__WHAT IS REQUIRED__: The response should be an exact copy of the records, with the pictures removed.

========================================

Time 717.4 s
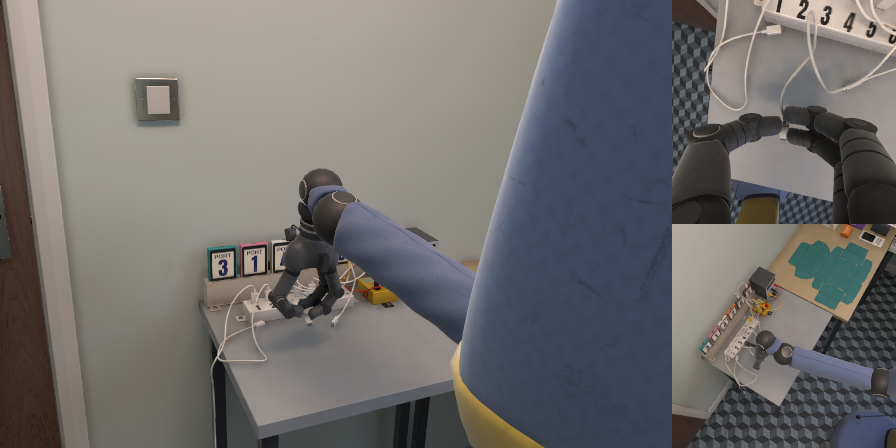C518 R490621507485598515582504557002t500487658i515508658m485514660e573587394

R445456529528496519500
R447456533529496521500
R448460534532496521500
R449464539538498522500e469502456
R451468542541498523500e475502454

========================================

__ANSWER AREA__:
Time 717.4 s
C518 R490621507485598515582504557002t500487658i515508658m485514660e573587394

R445456529528496519500
R447456533529496521500
R448460534532496521500
R449464539538498522500e469502456
R451468542541498523500e475502454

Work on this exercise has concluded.